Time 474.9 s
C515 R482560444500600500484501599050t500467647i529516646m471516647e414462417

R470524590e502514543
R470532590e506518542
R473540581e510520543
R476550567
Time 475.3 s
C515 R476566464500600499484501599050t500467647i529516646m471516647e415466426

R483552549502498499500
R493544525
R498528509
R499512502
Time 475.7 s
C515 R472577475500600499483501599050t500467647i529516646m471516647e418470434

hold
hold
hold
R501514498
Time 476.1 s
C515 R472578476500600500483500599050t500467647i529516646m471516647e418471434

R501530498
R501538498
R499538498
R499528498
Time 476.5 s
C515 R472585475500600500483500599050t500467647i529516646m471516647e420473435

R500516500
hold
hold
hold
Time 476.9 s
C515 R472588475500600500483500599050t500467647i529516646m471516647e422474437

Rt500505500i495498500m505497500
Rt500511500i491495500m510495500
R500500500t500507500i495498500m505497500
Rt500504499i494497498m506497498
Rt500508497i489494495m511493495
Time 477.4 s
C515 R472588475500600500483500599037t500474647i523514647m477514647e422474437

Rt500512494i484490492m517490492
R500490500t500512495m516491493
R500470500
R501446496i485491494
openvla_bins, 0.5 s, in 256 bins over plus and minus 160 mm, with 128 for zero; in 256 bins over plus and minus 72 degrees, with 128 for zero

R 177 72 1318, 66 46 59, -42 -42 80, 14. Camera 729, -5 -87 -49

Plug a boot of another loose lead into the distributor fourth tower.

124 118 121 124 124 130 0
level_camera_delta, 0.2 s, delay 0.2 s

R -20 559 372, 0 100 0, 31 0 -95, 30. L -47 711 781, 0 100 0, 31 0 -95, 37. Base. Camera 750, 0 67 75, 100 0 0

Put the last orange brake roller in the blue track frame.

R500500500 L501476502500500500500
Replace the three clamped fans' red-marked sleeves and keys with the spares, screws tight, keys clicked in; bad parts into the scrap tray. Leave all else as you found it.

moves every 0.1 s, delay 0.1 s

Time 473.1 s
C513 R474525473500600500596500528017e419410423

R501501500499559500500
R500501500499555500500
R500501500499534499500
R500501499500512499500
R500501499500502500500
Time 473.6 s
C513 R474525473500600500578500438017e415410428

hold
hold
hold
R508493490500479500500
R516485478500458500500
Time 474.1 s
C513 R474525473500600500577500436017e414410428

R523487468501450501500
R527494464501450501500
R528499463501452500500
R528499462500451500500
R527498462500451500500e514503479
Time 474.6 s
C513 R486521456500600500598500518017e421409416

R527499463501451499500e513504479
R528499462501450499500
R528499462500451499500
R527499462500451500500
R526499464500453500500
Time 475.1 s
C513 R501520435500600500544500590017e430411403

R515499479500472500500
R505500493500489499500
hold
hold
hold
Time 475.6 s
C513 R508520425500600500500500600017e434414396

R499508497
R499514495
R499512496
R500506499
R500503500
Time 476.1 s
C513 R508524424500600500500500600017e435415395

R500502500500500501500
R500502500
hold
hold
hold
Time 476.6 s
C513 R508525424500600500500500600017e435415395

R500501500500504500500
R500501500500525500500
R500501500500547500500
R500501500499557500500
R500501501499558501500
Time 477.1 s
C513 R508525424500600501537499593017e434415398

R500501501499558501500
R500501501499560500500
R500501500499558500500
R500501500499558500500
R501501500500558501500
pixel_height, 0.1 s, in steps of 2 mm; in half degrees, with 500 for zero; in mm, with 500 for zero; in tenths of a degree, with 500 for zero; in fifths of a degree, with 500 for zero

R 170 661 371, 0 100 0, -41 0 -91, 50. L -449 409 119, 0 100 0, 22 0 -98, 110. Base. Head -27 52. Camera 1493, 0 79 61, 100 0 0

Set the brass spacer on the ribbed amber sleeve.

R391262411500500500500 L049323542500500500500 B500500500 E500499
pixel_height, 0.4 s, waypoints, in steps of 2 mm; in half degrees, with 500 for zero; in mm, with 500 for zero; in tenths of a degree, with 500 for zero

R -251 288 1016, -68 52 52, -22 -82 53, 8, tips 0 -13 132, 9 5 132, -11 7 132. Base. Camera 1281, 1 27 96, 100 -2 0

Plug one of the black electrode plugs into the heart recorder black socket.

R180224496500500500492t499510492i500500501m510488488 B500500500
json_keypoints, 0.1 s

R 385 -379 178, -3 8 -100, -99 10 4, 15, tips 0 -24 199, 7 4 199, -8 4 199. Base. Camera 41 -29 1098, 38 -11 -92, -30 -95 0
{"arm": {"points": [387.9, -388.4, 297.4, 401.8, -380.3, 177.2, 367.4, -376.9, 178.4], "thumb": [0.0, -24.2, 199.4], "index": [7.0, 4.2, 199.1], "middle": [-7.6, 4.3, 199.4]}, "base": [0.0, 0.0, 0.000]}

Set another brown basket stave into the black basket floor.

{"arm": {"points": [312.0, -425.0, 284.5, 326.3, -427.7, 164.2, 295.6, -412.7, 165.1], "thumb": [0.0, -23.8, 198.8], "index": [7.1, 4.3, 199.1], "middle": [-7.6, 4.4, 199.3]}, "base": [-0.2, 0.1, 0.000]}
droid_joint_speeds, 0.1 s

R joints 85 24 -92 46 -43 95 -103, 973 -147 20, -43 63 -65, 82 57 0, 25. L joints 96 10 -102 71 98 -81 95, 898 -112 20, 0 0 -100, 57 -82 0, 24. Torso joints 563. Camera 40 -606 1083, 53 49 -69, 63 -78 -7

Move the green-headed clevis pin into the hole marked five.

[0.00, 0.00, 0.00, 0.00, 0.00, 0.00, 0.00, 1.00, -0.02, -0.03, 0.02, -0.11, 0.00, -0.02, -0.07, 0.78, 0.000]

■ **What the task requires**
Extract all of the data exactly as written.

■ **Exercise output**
Time 474.9 s
C515 R482560444500600500484501599050t500467647i529516646m471516647e414462417

R470524590e502514543
R470532590e506518542
R473540581e510520543
R476550567
Time 475.3 s
C515 R476566464500600499484501599050t500467647i529516646m471516647e415466426

R483552549502498499500
R493544525
R498528509
R499512502
Time 475.7 s
C515 R472577475500600499483501599050t500467647i529516646m471516647e418470434

hold
hold
hold
R501514498
Time 476.1 s
C515 R472578476500600500483500599050t500467647i529516646m471516647e418471434

R501530498
R501538498
R499538498
R499528498
Time 476.5 s
C515 R472585475500600500483500599050t500467647i529516646m471516647e420473435

R500516500
hold
hold
hold
Time 476.9 s
C515 R472588475500600500483500599050t500467647i529516646m471516647e422474437

Rt500505500i495498500m505497500
Rt500511500i491495500m510495500
R500500500t500507500i495498500m505497500
Rt500504499i494497498m506497498
Rt500508497i489494495m511493495
Time 477.4 s
C515 R472588475500600500483500599037t500474647i523514647m477514647e422474437

Rt500512494i484490492m517490492
R500490500t500512495m516491493
R500470500
R501446496i485491494
openvla_bins, 0.5 s, in 256 bins over plus and minus 160 mm, with 128 for zero; in 256 bins over plus and minus 72 degrees, with 128 for zero

R 177 72 1318, 66 46 59, -42 -42 80, 14. Camera 729, -5 -87 -49

Plug a boot of another loose lead into the distributor fourth tower.

124 118 121 124 124 130 0
level_camera_delta, 0.2 s, delay 0.2 s

R -20 559 372, 0 100 0, 31 0 -95, 30. L -47 711 781, 0 100 0, 31 0 -95, 37. Base. Camera 750, 0 67 75, 100 0 0

Put the last orange brake roller in the blue track frame.

R500500500 L501476502500500500500
Replace the three clamped fans' red-marked sleeves and keys with the spares, screws tight, keys clicked in; bad parts into the scrap tray. Leave all else as you found it.

moves every 0.1 s, delay 0.1 s

Time 473.1 s
C513 R474525473500600500596500528017e419410423

R501501500499559500500
R500501500499555500500
R500501500499534499500
R500501499500512499500
R500501499500502500500
Time 473.6 s
C513 R474525473500600500578500438017e415410428

hold
hold
hold
R508493490500479500500
R516485478500458500500
Time 474.1 s
C513 R474525473500600500577500436017e414410428

R523487468501450501500
R527494464501450501500
R528499463501452500500
R528499462500451500500
R527498462500451500500e514503479
Time 474.6 s
C513 R486521456500600500598500518017e421409416

R527499463501451499500e513504479
R528499462501450499500
R528499462500451499500
R527499462500451500500
R526499464500453500500
Time 475.1 s
C513 R501520435500600500544500590017e430411403

R515499479500472500500
R505500493500489499500
hold
hold
hold
Time 475.6 s
C513 R508520425500600500500500600017e434414396

R499508497
R499514495
R499512496
R500506499
R500503500
Time 476.1 s
C513 R508524424500600500500500600017e435415395

R500502500500500501500
R500502500
hold
hold
hold
Time 476.6 s
C513 R508525424500600500500500600017e435415395

R500501500500504500500
R500501500500525500500
R500501500500547500500
R500501500499557500500
R500501501499558501500
Time 477.1 s
C513 R508525424500600501537499593017e434415398

R500501501499558501500
R500501501499560500500
R500501500499558500500
R500501500499558500500
R501501500500558501500
pixel_height, 0.1 s, in steps of 2 mm; in half degrees, with 500 for zero; in mm, with 500 for zero; in tenths of a degree, with 500 for zero; in fifths of a degree, with 500 for zero

R 170 661 371, 0 100 0, -41 0 -91, 50. L -449 409 119, 0 100 0, 22 0 -98, 110. Base. Head -27 52. Camera 1493, 0 79 61, 100 0 0

Set the brass spacer on the ribbed amber sleeve.

R391262411500500500500 L049323542500500500500 B500500500 E500499
pixel_height, 0.4 s, waypoints, in steps of 2 mm; in half degrees, with 500 for zero; in mm, with 500 for zero; in tenths of a degree, with 500 for zero

R -251 288 1016, -68 52 52, -22 -82 53, 8, tips 0 -13 132, 9 5 132, -11 7 132. Base. Camera 1281, 1 27 96, 100 -2 0

Plug one of the black electrode plugs into the heart recorder black socket.

R180224496500500500492t499510492i500500501m510488488 B500500500
json_keypoints, 0.1 s

R 385 -379 178, -3 8 -100, -99 10 4, 15, tips 0 -24 199, 7 4 199, -8 4 199. Base. Camera 41 -29 1098, 38 -11 -92, -30 -95 0
{"arm": {"points": [387.9, -388.4, 297.4, 401.8, -380.3, 177.2, 367.4, -376.9, 178.4], "thumb": [0.0, -24.2, 199.4], "index": [7.0, 4.2, 199.1], "middle": [-7.6, 4.3, 199.4]}, "base": [0.0, 0.0, 0.000]}

Set another brown basket stave into the black basket floor.

{"arm": {"points": [312.0, -425.0, 284.5, 326.3, -427.7, 164.2, 295.6, -412.7, 165.1], "thumb": [0.0, -23.8, 198.8], "index": [7.1, 4.3, 199.1], "middle": [-7.6, 4.4, 199.3]}, "base": [-0.2, 0.1, 0.000]}
droid_joint_speeds, 0.1 s

R joints 85 24 -92 46 -43 95 -103, 973 -147 20, -43 63 -65, 82 57 0, 25. L joints 96 10 -102 71 98 -81 95, 898 -112 20, 0 0 -100, 57 -82 0, 24. Torso joints 563. Camera 40 -606 1083, 53 49 -69, 63 -78 -7

Move the green-headed clevis pin into the hole marked five.

[0.00, 0.00, 0.00, 0.00, 0.00, 0.00, 0.00, 1.00, -0.02, -0.03, 0.02, -0.11, 0.00, -0.02, -0.07, 0.78, 0.000]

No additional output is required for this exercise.